I suspect that Anthony Adverse was Warner Brothers' big step towards prestige production. In a certain sense, they did show that they could. The sets are opulent. The costumes are rich and elegant. Of particular note is when Angela unexpectedly sees Anthony at a ball in Napoleon's honor. On the production side, no expense was spared. While I doubt that Anthony Adverse actually went to Africa to film the slave trading scenes, it looked convincing enough.
However, where Anthony Adverse fails and fails big time is in its structure. So much of Anthony Adverse could have been shortened. I suspect that in hands other than those of screenwriter Sheridan Gibney, we could have seen a shorter film. The sprawling nature of Anthony Adverse ends up making it feel unimportant. Still, he cannot be blamed for everything.
Some of that blame lands on director Mervyn LeRoy. There is a lot of embarrassing acting going on in Anthony Adverse. Anita Louise and Louis Hayward start things out badly. Their love scenes are almost cartoonish in their manner. They are so overwrought attempting to show how passionate they are towards each other that it goes into almost crazed theatrics. Claude Rains is my favorite actor of all time. Here though, I winced a bit in his early scenes. There is a scene where he and Gale Sondergaard were literally cackling to where I think both of them were so over-the-top and knew it. I almost thought that it was a hammy outtake that had been left in accidentally.
Fredric March too could also be overdoing things. While Rains eventually settled down, March went the opposite route. He started out fine. Once he got to Africa and attempted to show how bitter and disillusioned Anthony had grown, he started looking laughable. I do not think that he ever fully recovered.
Olivia de Havilland was the standout in Anthony Adverse. Yes, she could be a bit overly dramatic too. However, she was also able to make some of her scenes moving. When she sees her husband has returned, the shock that de Havilland shows looks genuine rather than silly. I will say that the idea of Olivia de Havilland convincing anyone that she was this Italian peasant girl is a bit of a stretch. It is a bit more unbelievable to see her as some kind of opera diva. Still, in her defense de Havilland did not embarrass herself in the film.
If Anthony Adverse is remembered at all today it is due to Gale Sondergaard and her Best Supporting Actress Oscar win.

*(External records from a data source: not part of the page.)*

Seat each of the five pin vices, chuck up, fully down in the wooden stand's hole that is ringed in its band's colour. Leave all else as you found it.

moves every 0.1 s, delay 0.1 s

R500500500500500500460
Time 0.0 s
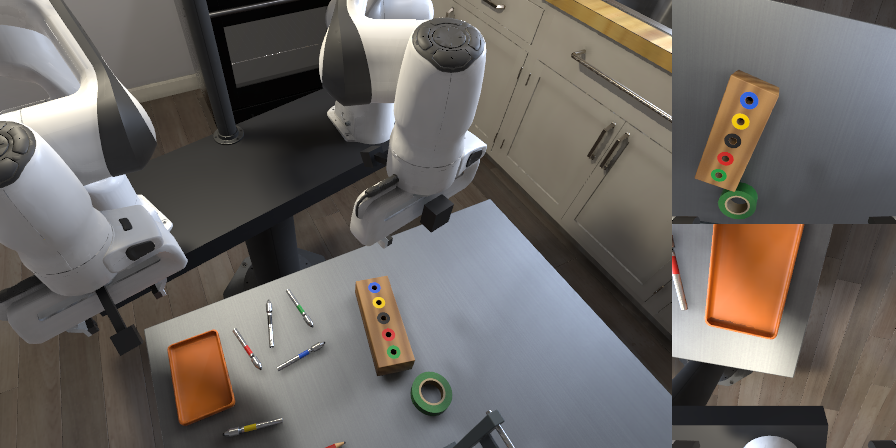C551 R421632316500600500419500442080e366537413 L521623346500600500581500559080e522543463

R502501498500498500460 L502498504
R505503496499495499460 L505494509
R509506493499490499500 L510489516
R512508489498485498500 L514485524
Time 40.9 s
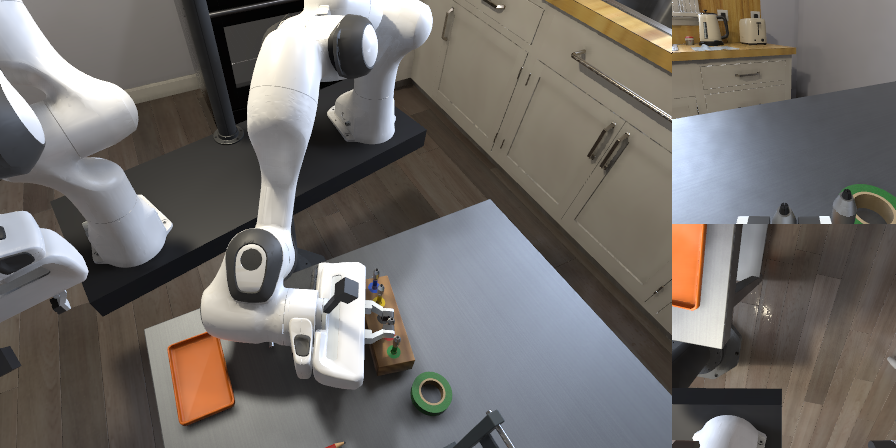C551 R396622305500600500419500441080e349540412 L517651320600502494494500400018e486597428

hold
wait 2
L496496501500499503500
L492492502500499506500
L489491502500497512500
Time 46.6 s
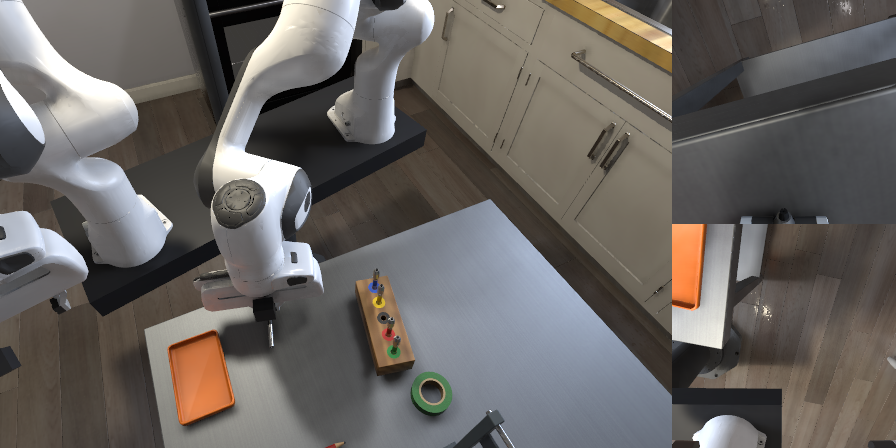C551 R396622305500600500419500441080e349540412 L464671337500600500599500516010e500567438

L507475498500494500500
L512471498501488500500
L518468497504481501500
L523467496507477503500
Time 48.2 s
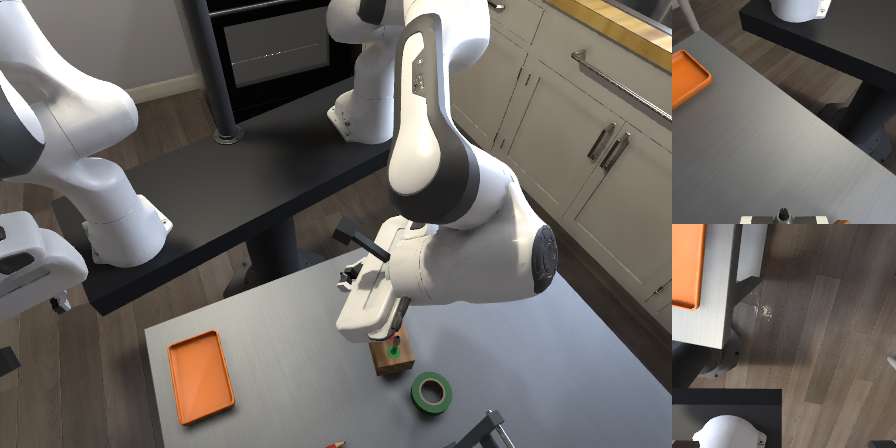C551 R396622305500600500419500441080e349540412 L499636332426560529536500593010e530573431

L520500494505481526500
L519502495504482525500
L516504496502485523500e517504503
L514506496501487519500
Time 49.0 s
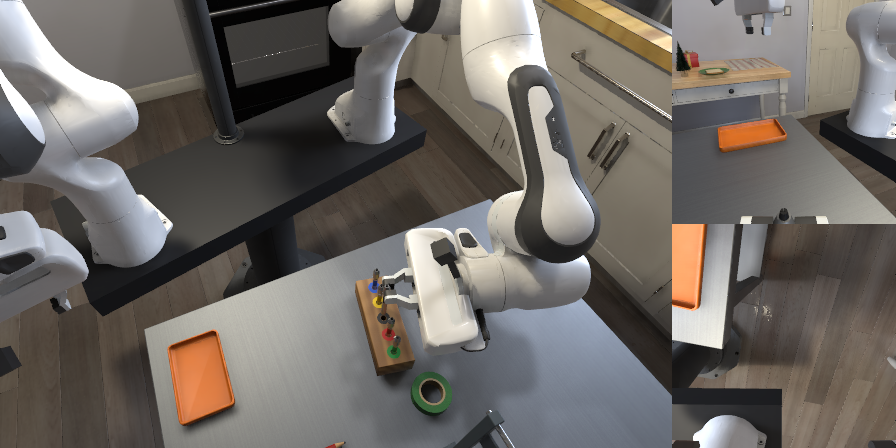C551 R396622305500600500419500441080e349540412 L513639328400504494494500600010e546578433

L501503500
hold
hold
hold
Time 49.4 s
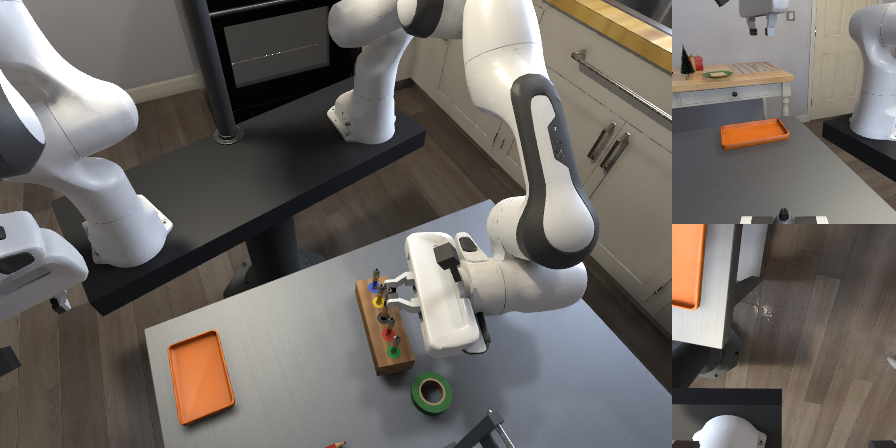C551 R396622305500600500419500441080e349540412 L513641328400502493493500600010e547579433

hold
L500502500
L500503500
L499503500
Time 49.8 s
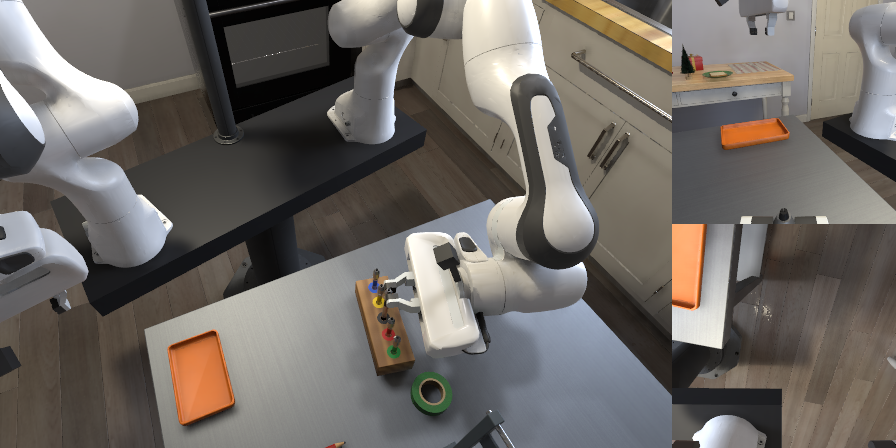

This was the first year that the Academy presented Oscars to actors for both supporting and lead performances. Did Sondergaard deserve the win for her turn as the villainous and unfaithful Faith? That conversation is for another time. I will say that Gale Sondergaard did seem to delight in making Faith this wicked woman. In her face, her manner, the contempt that she shows, Sondergaard did go all-out. It kind of kept to the spirit of much of Anthony Adverse's acting; it was either big or going for big.
Sondergaard was one of four Oscar wins that Anthony Adverse received out of seven nominations including Best Picture. I will not argue against Erich Wolfgang Korngold's score (awarded to the Warner Brothers' Studio Music Department). I also will not argue against its Cinematography win. It is a nice-looking film if that. I would take up some issue with the Film Editing win.
Anthony Adverse is pretty much forgotten now. Even Gale Sondergaard's Best Supporting Actress Oscar win is more a historical footnote than something people still talk about. She is more remembered for two things outside Anthony Adverse. It is for either being blacklisted during the McCarthy Era or for turning down the role of the Wicked Witch of the West in The Wizard of Oz. Anthony Adverse is far too long and overly acted to enjoy. It is more for Best Supporting Actress winner completists than for anything else. It is ultimately a true adversity to sit through.